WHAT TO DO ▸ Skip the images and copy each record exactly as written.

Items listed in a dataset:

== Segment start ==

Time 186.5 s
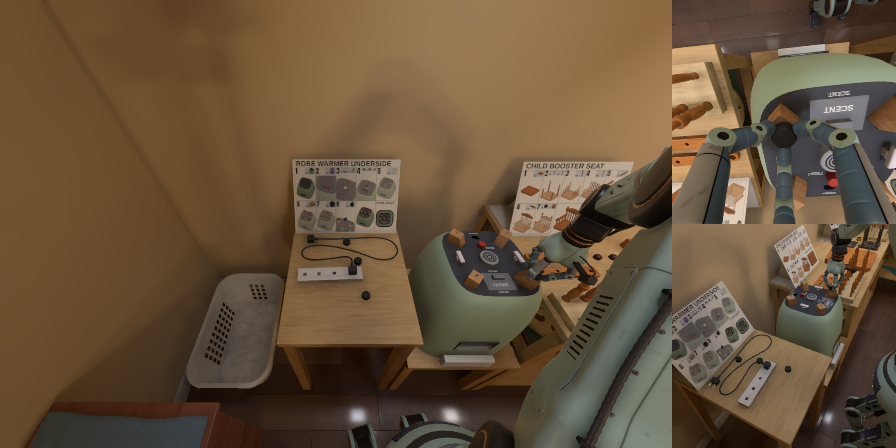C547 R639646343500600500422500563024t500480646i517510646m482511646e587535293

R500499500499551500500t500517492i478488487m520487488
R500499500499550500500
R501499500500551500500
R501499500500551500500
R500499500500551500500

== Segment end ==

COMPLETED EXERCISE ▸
Time 186.5 s
C547 R639646343500600500422500563024t500480646i517510646m482511646e587535293

R500499500499551500500t500517492i478488487m520487488
R500499500499550500500
R501499500500551500500
R501499500500551500500
R500499500500551500500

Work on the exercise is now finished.